UM is a special place to study creative writing in the heart of the northern Rockies against the backdrop of western Montana, with access to some of the county’s best backcountry and writing faculty. What advice might you share with our next-generation writers?
Heller: Learn the plants and the birds. Notice the smells and changes in temperature as you splash cross a creek. Ground your writing in the senses and in the particular.
Favorite book? What are you currently reading?

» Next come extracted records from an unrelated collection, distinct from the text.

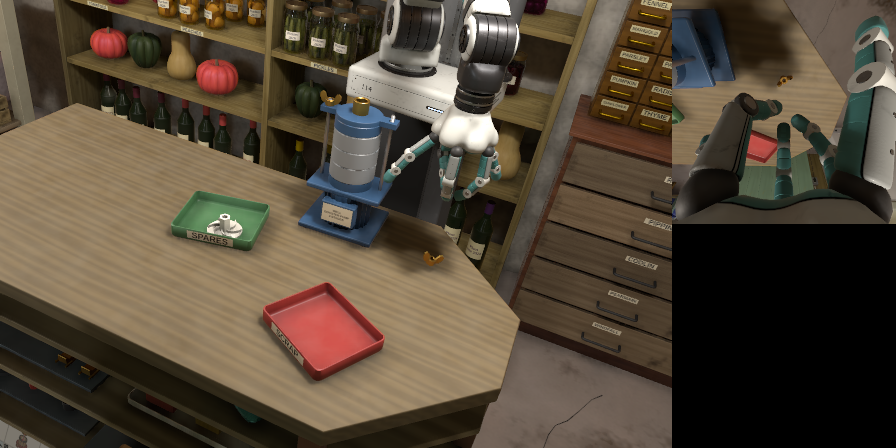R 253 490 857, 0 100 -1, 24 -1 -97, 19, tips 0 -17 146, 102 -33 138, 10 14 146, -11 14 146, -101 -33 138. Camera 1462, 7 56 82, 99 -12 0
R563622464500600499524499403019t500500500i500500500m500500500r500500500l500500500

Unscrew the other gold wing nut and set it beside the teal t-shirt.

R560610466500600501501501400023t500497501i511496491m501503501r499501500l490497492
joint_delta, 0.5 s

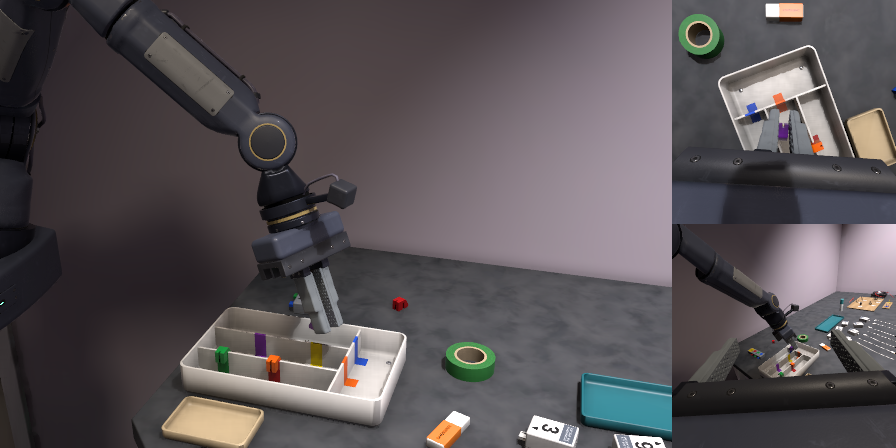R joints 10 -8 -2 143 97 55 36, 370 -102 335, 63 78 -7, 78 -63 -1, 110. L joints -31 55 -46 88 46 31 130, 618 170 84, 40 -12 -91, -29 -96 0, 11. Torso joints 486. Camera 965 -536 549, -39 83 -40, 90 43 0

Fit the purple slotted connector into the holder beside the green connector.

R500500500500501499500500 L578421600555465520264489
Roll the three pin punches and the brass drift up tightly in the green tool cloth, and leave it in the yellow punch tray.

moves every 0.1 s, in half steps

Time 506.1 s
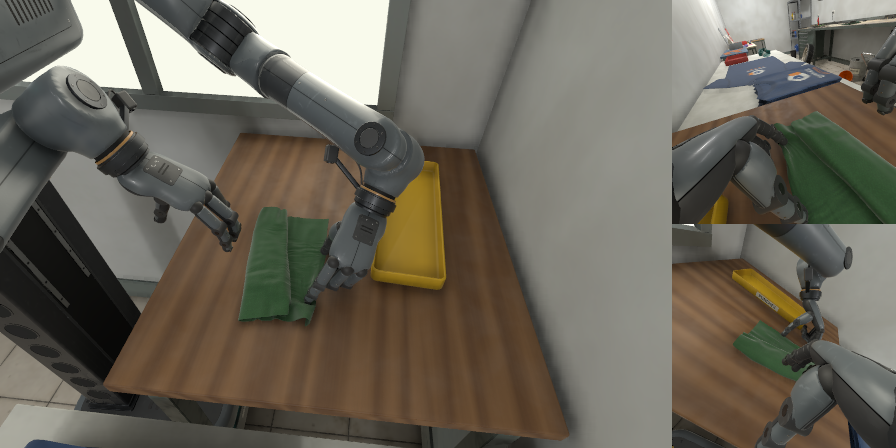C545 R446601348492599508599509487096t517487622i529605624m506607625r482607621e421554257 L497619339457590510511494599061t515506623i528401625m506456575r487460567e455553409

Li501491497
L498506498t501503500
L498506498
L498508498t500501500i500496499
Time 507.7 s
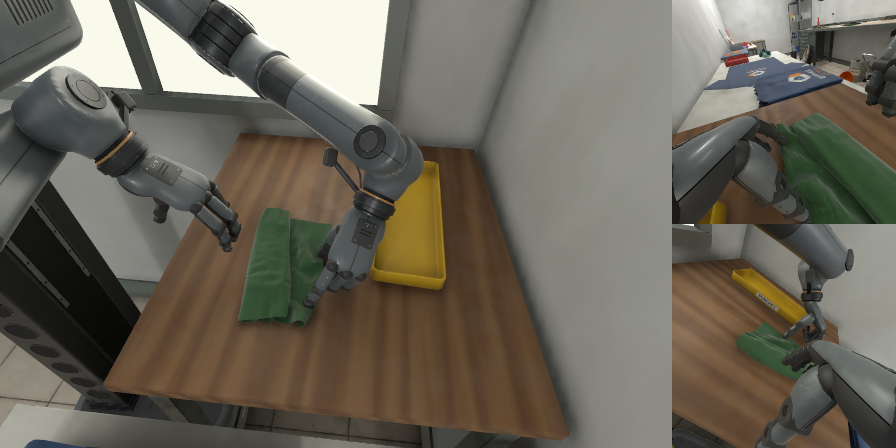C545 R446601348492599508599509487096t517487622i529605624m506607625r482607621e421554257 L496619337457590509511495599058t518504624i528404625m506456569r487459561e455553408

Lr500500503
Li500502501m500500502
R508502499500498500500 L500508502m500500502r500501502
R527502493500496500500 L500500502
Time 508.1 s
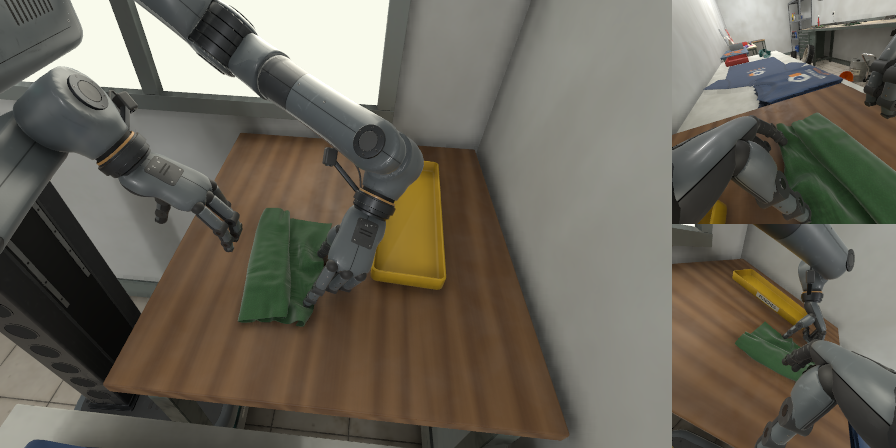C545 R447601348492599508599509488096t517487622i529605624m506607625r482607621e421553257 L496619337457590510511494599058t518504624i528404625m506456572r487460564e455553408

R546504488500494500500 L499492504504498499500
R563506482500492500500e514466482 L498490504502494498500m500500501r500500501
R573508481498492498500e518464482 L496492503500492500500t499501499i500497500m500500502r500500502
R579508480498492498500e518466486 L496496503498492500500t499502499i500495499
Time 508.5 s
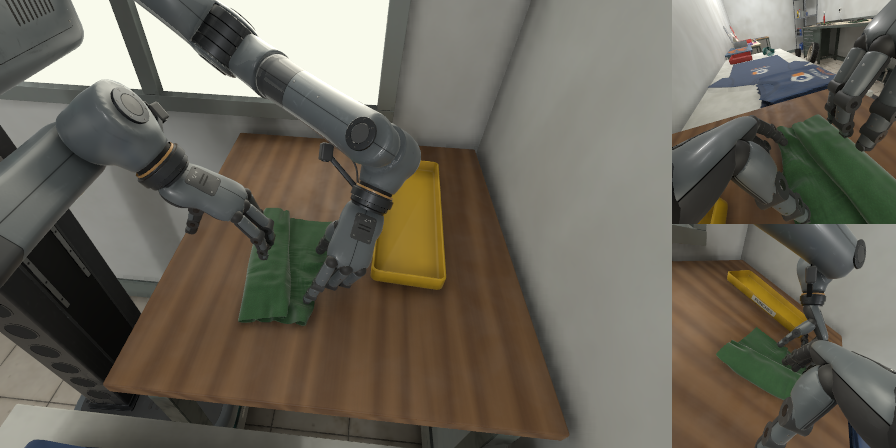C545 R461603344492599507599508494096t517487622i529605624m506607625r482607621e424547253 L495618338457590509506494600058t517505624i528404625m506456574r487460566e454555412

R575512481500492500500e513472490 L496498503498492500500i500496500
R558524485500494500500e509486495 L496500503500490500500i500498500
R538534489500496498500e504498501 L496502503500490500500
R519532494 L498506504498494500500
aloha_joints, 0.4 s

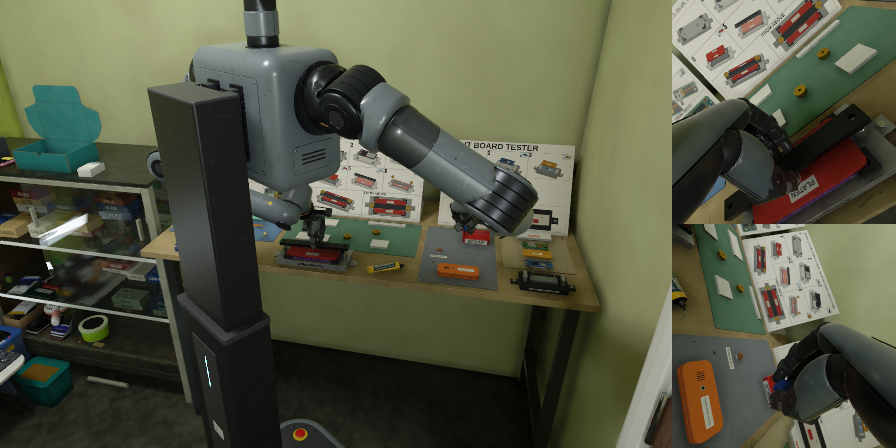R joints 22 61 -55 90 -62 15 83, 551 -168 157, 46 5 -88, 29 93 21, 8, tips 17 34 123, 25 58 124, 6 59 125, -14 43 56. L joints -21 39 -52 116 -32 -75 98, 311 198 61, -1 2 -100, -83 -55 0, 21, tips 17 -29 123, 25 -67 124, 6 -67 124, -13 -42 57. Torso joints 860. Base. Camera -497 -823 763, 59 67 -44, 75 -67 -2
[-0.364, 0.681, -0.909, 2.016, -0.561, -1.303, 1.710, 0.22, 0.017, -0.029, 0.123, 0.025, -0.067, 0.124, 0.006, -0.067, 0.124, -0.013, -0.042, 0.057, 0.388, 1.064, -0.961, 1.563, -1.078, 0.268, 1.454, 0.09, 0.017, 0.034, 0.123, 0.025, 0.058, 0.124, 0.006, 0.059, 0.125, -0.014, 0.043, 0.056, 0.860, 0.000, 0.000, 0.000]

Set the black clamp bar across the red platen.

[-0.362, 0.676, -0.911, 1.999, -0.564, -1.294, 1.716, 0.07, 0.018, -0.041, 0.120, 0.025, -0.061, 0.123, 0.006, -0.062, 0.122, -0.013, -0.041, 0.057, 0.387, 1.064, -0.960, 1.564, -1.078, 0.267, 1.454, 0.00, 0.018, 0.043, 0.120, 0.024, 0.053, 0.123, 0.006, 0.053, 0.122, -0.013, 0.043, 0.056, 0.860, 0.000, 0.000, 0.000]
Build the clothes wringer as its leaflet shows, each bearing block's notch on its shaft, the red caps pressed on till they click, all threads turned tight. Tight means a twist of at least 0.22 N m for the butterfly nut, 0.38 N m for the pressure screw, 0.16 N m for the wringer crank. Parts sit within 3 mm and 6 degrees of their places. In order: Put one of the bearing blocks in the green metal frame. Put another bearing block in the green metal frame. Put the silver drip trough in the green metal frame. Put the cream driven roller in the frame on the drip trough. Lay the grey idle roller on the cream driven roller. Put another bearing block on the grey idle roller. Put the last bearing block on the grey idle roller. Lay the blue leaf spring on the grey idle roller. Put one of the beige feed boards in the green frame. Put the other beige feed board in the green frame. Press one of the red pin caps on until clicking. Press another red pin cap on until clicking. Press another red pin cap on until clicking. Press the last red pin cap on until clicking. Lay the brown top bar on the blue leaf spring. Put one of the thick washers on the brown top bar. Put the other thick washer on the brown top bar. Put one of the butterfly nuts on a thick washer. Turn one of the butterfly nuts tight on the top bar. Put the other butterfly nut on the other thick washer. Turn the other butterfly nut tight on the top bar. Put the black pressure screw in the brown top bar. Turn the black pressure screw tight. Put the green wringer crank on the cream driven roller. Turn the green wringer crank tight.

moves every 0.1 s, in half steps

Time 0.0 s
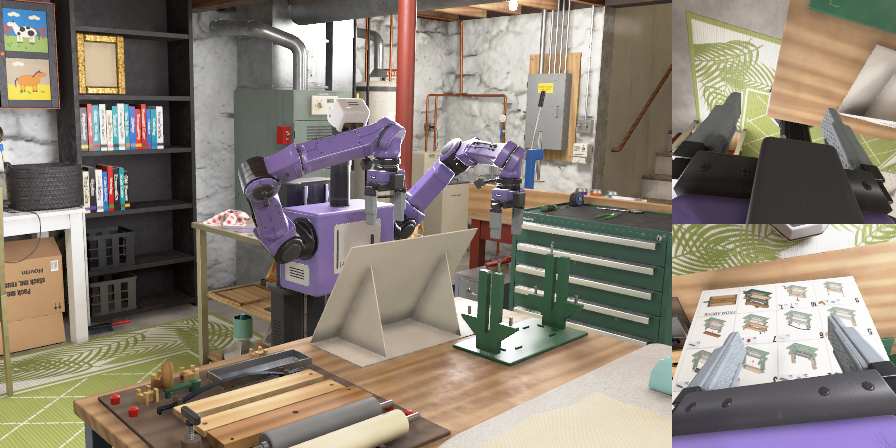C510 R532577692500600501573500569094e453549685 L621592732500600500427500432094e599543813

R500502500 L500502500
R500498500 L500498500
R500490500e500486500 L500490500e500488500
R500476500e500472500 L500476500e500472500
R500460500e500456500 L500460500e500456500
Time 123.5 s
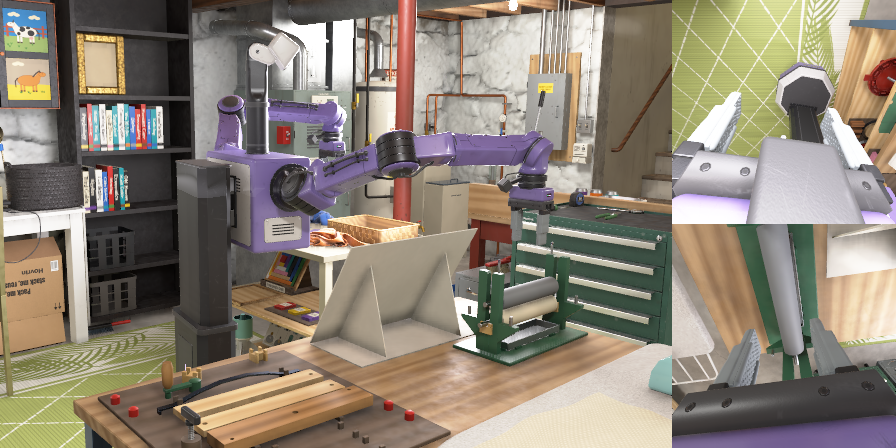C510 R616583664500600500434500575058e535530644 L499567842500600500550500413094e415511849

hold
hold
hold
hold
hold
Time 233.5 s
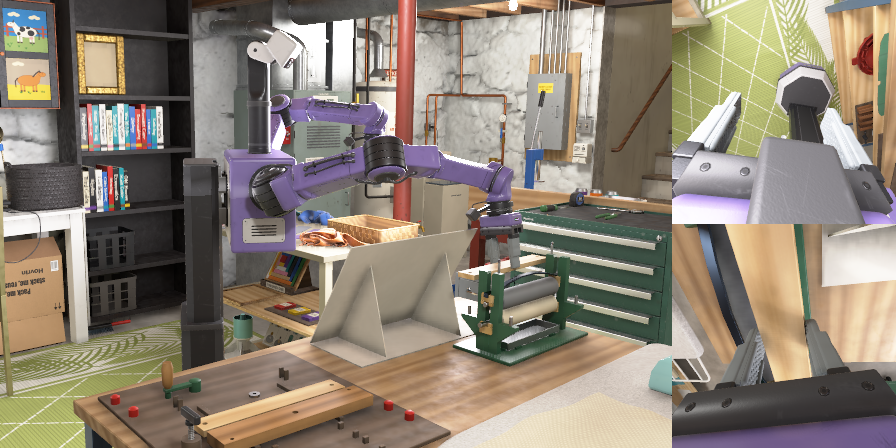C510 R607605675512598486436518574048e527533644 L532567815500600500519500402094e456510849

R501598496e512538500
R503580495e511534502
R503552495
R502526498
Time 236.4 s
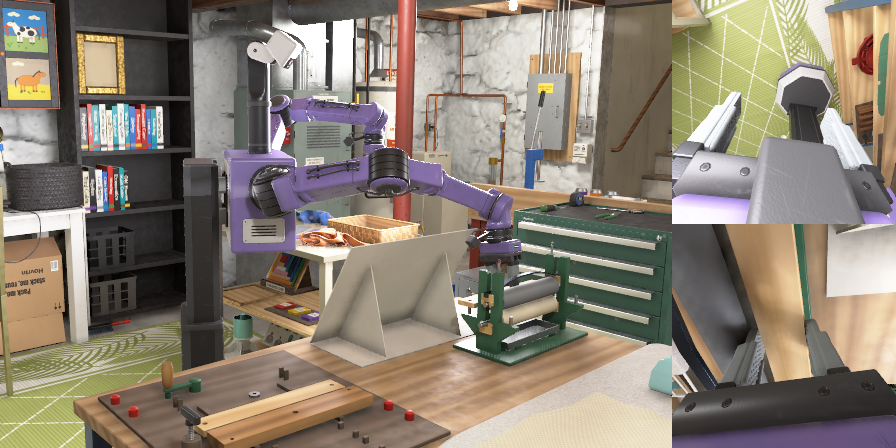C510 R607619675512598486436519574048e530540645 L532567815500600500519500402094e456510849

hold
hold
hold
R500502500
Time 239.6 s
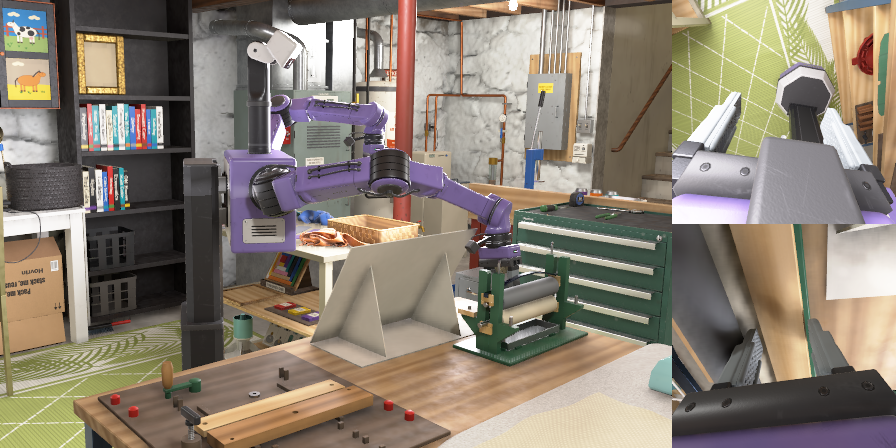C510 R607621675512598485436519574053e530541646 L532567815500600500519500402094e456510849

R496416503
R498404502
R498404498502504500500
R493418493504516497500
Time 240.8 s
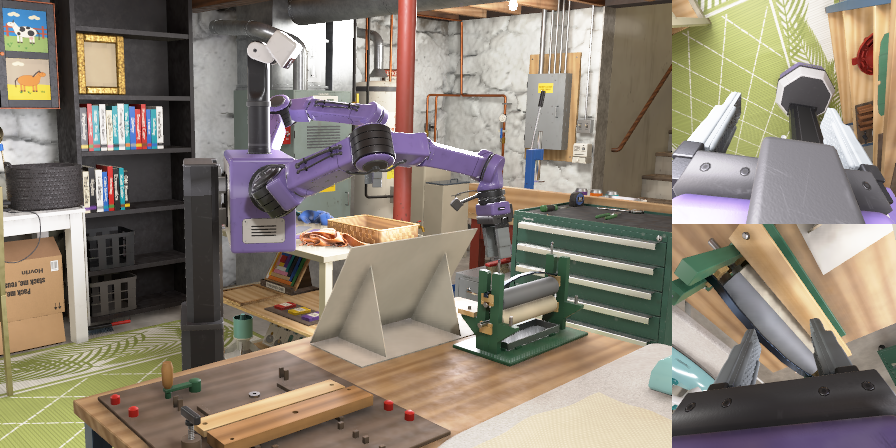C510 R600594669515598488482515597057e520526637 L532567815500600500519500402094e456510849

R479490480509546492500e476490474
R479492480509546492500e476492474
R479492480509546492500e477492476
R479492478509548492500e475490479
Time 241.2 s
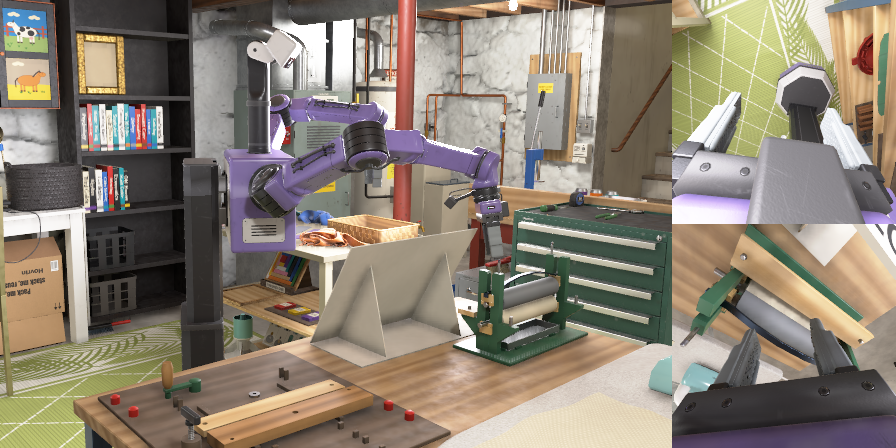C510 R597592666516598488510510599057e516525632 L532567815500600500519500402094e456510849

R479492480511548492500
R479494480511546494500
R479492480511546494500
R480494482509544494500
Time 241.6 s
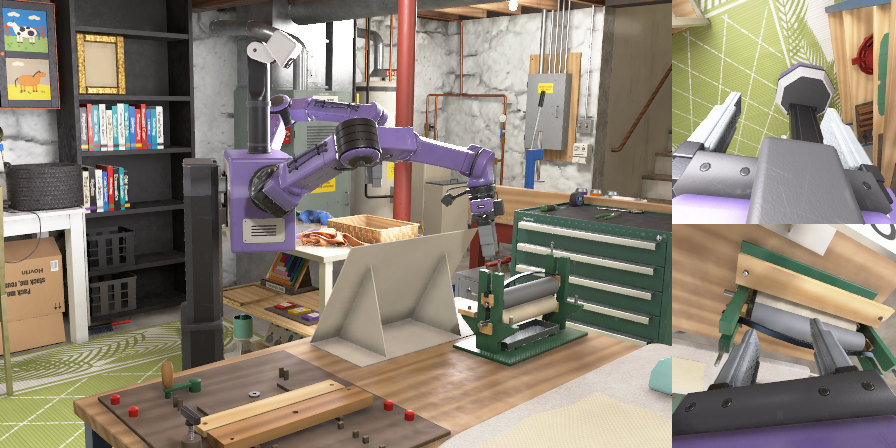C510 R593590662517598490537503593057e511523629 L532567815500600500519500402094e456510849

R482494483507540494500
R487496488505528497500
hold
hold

Heller: Ha! That’s like asking which one is your favorite kid. They change all the time. I just finished the Brazilian genius Machado de Assis’s “Dom Casmurro.” It was written in 1899 and feels terrifically modern. Satire, wry humor, compassion. I will read anything Murakami writes, and I recently read “Deacon King Kong” by James McBride and adored it.
Many of your characters are expert fishermen and your latest book, “The River,” centers around fishing and a canoe trip. You’re here visiting Missoula and our legendary waters. Any plans to get out?
Heller: There is no way on earth I would come up to Missoula and not bring a rod. I’ll be fishing for a few days with the legendary guide Chris Dombrowski, who also happens to be a brilliant poet.